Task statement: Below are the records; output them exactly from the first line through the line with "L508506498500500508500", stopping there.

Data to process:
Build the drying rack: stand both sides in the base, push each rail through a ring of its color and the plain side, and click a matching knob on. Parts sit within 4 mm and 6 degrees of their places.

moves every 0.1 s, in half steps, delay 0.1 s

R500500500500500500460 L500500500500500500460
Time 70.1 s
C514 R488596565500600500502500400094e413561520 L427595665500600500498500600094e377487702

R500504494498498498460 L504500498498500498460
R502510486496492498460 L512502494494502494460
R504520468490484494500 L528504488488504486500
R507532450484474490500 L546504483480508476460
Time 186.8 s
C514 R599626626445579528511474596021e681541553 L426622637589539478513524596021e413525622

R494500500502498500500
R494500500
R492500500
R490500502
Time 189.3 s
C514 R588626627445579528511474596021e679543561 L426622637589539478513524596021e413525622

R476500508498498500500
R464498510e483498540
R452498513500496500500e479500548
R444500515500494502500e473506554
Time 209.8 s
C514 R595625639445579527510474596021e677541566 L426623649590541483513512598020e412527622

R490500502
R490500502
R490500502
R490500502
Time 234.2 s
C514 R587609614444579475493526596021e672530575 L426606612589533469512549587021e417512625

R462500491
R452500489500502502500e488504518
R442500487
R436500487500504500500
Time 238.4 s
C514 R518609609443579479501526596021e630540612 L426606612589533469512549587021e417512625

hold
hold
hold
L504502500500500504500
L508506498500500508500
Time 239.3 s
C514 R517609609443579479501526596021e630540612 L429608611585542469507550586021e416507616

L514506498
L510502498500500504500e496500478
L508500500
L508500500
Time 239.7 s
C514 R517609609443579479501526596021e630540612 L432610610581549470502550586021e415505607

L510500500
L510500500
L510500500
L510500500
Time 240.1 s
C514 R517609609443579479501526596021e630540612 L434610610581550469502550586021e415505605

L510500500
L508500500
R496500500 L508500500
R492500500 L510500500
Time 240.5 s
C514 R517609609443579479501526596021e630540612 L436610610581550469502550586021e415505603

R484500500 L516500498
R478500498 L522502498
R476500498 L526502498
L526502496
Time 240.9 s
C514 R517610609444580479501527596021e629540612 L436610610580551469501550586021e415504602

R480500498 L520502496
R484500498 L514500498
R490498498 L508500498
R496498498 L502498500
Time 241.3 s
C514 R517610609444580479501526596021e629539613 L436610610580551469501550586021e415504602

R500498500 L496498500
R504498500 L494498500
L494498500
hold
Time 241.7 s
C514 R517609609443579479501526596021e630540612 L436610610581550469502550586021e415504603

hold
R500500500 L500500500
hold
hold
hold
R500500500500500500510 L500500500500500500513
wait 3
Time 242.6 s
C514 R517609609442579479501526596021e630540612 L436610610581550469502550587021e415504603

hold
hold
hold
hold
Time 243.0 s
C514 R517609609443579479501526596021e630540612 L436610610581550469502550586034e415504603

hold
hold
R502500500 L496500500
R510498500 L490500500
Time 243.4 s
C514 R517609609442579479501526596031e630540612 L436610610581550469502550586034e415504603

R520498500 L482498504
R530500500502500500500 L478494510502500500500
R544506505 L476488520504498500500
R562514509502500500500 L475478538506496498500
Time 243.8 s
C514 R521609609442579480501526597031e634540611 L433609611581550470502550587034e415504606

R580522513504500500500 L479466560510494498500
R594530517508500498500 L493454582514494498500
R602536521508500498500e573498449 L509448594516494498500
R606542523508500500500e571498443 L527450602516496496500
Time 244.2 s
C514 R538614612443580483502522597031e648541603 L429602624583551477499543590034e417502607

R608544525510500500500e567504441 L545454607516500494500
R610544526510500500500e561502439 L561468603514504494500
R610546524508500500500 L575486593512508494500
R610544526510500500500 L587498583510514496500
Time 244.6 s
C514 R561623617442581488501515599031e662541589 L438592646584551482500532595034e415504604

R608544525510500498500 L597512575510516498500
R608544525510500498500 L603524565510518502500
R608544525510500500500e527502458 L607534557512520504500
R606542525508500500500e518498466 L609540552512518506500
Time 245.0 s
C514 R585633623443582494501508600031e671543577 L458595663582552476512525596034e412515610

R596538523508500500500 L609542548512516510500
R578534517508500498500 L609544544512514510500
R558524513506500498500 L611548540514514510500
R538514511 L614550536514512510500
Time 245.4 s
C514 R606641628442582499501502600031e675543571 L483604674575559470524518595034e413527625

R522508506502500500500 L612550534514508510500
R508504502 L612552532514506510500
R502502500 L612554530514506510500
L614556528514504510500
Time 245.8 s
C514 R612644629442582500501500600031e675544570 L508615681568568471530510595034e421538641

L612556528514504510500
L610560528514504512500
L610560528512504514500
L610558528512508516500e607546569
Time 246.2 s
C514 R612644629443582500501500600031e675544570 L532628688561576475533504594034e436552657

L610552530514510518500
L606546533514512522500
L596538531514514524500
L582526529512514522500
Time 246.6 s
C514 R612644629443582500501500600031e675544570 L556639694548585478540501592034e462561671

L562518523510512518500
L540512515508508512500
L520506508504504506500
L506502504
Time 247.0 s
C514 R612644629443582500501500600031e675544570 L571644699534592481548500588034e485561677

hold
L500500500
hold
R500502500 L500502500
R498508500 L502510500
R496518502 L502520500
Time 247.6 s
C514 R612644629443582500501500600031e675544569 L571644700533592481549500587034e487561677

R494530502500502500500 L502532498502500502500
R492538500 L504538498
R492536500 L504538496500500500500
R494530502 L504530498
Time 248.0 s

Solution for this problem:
Build the drying rack: stand both sides in the base, push each rail through a ring of its color and the plain side, and click a matching knob on. Parts sit within 4 mm and 6 degrees of their places.

moves every 0.1 s, in half steps, delay 0.1 s

R500500500500500500460 L500500500500500500460
Time 70.1 s
C514 R488596565500600500502500400094e413561520 L427595665500600500498500600094e377487702

R500504494498498498460 L504500498498500498460
R502510486496492498460 L512502494494502494460
R504520468490484494500 L528504488488504486500
R507532450484474490500 L546504483480508476460
Time 186.8 s
C514 R599626626445579528511474596021e681541553 L426622637589539478513524596021e413525622

R494500500502498500500
R494500500
R492500500
R490500502
Time 189.3 s
C514 R588626627445579528511474596021e679543561 L426622637589539478513524596021e413525622

R476500508498498500500
R464498510e483498540
R452498513500496500500e479500548
R444500515500494502500e473506554
Time 209.8 s
C514 R595625639445579527510474596021e677541566 L426623649590541483513512598020e412527622

R490500502
R490500502
R490500502
R490500502
Time 234.2 s
C514 R587609614444579475493526596021e672530575 L426606612589533469512549587021e417512625

R462500491
R452500489500502502500e488504518
R442500487
R436500487500504500500
Time 238.4 s
C514 R518609609443579479501526596021e630540612 L426606612589533469512549587021e417512625

hold
hold
hold
L504502500500500504500
L508506498500500508500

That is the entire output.